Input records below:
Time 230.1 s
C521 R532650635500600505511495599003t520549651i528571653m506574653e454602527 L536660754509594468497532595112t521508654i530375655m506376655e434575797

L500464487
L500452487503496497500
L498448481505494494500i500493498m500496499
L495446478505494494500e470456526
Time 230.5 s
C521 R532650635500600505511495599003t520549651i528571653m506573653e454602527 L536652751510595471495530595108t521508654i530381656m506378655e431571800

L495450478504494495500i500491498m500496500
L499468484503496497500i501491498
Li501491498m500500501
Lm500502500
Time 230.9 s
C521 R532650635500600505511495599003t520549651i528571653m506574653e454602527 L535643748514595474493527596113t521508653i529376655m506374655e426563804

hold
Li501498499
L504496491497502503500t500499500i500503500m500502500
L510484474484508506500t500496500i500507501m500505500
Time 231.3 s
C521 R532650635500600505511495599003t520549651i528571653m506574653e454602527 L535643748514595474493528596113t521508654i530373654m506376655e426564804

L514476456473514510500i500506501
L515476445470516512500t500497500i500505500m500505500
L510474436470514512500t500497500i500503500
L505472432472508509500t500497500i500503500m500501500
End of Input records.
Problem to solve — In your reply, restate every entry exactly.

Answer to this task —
Time 230.1 s
C521 R532650635500600505511495599003t520549651i528571653m506574653e454602527 L536660754509594468497532595112t521508654i530375655m506376655e434575797

L500464487
L500452487503496497500
L498448481505494494500i500493498m500496499
L495446478505494494500e470456526
Time 230.5 s
C521 R532650635500600505511495599003t520549651i528571653m506573653e454602527 L536652751510595471495530595108t521508654i530381656m506378655e431571800

L495450478504494495500i500491498m500496500
L499468484503496497500i501491498
Li501491498m500500501
Lm500502500
Time 230.9 s
C521 R532650635500600505511495599003t520549651i528571653m506574653e454602527 L535643748514595474493527596113t521508653i529376655m506374655e426563804

hold
Li501498499
L504496491497502503500t500499500i500503500m500502500
L510484474484508506500t500496500i500507501m500505500
Time 231.3 s
C521 R532650635500600505511495599003t520549651i528571653m506574653e454602527 L535643748514595474493528596113t521508654i530373654m506376655e426564804

L514476456473514510500i500506501
L515476445470516512500t500497500i500505500m500505500
L510474436470514512500t500497500i500503500
L505472432472508509500t500497500i500503500m500501500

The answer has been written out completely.